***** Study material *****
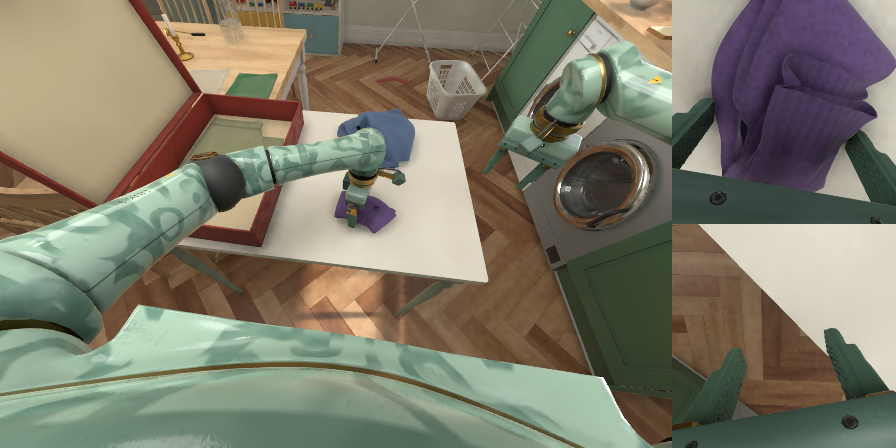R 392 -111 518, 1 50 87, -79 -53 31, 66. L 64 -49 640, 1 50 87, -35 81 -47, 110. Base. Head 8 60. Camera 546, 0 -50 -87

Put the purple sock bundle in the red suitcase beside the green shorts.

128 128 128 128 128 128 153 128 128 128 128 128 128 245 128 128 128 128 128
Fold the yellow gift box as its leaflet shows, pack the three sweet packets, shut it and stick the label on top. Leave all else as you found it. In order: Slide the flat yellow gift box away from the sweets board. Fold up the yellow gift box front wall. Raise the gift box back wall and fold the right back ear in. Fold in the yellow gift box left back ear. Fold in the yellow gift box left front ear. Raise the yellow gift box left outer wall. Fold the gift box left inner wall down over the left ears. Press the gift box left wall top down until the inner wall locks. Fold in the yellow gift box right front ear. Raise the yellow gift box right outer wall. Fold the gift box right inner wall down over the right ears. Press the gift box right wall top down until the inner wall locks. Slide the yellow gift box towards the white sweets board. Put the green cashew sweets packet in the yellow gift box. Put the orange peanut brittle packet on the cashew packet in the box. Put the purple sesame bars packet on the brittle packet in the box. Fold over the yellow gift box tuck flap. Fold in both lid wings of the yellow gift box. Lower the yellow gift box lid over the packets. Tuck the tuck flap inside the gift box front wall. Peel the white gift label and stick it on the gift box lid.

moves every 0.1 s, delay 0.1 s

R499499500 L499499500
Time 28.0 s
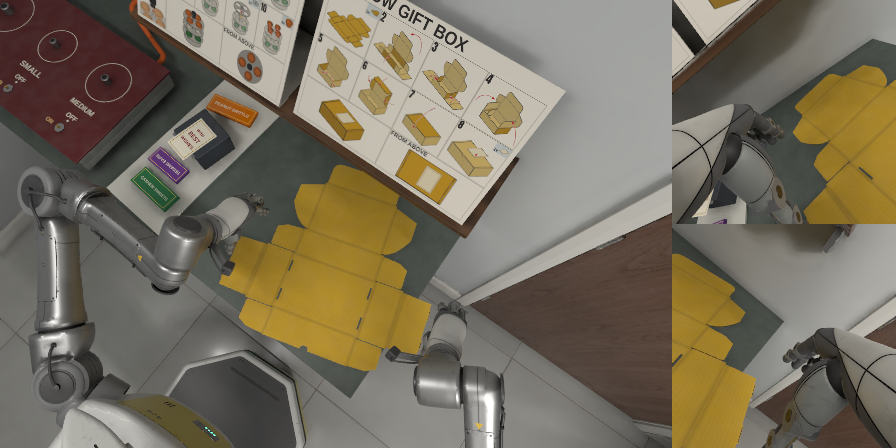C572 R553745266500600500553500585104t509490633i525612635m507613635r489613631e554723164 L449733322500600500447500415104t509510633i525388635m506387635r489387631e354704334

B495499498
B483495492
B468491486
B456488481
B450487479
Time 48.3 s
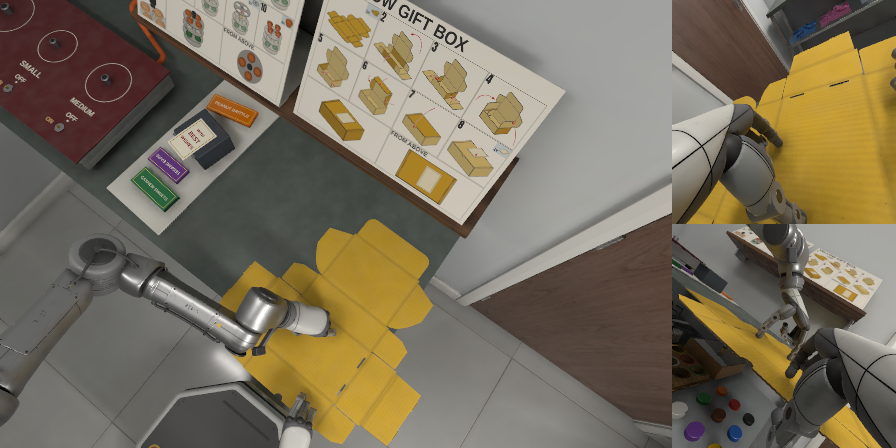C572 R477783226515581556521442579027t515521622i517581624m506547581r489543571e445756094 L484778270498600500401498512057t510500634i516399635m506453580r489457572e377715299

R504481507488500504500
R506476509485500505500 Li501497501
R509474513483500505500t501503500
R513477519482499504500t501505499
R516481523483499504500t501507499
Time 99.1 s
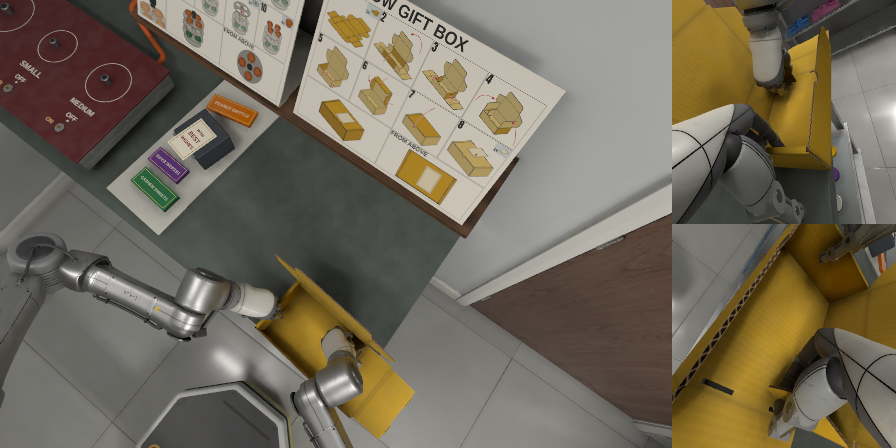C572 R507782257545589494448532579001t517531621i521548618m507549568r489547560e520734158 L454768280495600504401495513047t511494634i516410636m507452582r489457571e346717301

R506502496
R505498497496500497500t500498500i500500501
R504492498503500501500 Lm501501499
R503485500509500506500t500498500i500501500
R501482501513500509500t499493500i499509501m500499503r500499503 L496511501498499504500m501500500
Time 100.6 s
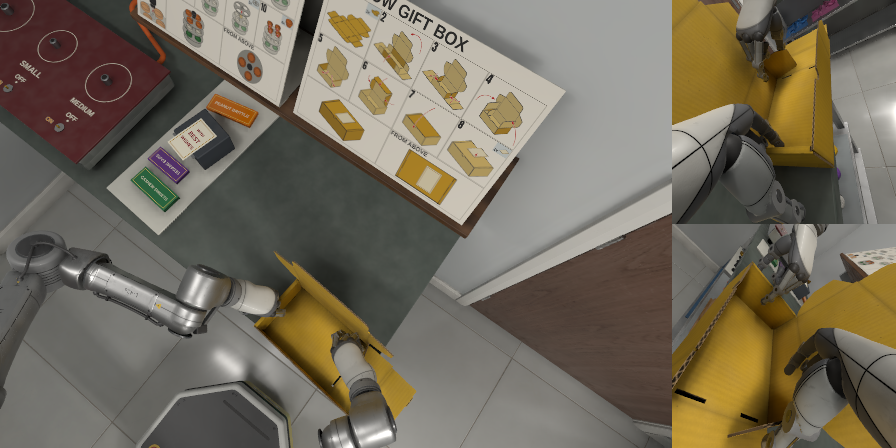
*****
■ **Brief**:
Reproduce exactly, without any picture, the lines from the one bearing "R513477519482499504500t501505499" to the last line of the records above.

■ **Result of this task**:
R513477519482499504500t501505499
R516481523483499504500t501507499
Time 99.1 s
C572 R507782257545589494448532579001t517531621i521548618m507549568r489547560e520734158 L454768280495600504401495513047t511494634i516410636m507452582r489457571e346717301

R506502496
R505498497496500497500t500498500i500500501
R504492498503500501500 Lm501501499
R503485500509500506500t500498500i500501500
R501482501513500509500t499493500i499509501m500499503r500499503 L496511501498499504500m501500500
Time 100.6 s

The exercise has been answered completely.